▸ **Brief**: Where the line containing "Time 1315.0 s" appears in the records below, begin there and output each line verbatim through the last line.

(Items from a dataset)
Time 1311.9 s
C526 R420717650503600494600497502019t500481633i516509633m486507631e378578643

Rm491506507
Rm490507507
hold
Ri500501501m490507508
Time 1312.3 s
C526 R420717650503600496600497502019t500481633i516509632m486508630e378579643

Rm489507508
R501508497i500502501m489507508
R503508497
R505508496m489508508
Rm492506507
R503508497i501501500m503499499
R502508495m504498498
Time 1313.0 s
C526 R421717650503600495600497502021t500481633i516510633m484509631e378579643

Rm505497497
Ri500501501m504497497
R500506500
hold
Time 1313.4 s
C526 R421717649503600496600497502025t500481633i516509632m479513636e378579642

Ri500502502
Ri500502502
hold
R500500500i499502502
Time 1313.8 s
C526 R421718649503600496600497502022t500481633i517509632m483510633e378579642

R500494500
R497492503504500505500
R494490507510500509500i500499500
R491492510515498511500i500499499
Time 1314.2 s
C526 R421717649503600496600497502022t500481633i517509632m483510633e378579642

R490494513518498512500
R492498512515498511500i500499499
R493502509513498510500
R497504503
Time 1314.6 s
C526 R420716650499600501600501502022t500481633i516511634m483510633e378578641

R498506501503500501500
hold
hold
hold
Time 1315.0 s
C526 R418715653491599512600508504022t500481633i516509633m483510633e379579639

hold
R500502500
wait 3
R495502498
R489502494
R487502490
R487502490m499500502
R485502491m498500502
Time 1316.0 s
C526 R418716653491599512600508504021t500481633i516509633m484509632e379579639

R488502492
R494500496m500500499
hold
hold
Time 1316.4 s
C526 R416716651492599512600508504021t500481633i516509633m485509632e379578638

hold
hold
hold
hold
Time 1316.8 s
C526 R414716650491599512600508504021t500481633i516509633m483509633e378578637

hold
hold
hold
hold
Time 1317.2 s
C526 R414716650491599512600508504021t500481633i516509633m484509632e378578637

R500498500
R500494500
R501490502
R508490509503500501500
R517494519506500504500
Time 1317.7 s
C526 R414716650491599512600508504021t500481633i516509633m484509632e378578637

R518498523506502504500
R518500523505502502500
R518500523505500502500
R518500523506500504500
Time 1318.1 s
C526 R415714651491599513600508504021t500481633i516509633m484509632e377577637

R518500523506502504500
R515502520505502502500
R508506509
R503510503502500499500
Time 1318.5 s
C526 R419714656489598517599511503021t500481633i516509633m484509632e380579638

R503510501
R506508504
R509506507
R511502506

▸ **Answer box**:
Time 1315.0 s
C526 R418715653491599512600508504022t500481633i516509633m483510633e379579639

hold
R500502500
wait 3
R495502498
R489502494
R487502490
R487502490m499500502
R485502491m498500502
Time 1316.0 s
C526 R418716653491599512600508504021t500481633i516509633m484509632e379579639

R488502492
R494500496m500500499
hold
hold
Time 1316.4 s
C526 R416716651492599512600508504021t500481633i516509633m485509632e379578638

hold
hold
hold
hold
Time 1316.8 s
C526 R414716650491599512600508504021t500481633i516509633m483509633e378578637

hold
hold
hold
hold
Time 1317.2 s
C526 R414716650491599512600508504021t500481633i516509633m484509632e378578637

R500498500
R500494500
R501490502
R508490509503500501500
R517494519506500504500
Time 1317.7 s
C526 R414716650491599512600508504021t500481633i516509633m484509632e378578637

R518498523506502504500
R518500523505502502500
R518500523505500502500
R518500523506500504500
Time 1318.1 s
C526 R415714651491599513600508504021t500481633i516509633m484509632e377577637

R518500523506502504500
R515502520505502502500
R508506509
R503510503502500499500
Time 1318.5 s
C526 R419714656489598517599511503021t500481633i516509633m484509632e380579638

R503510501
R506508504
R509506507
R511502506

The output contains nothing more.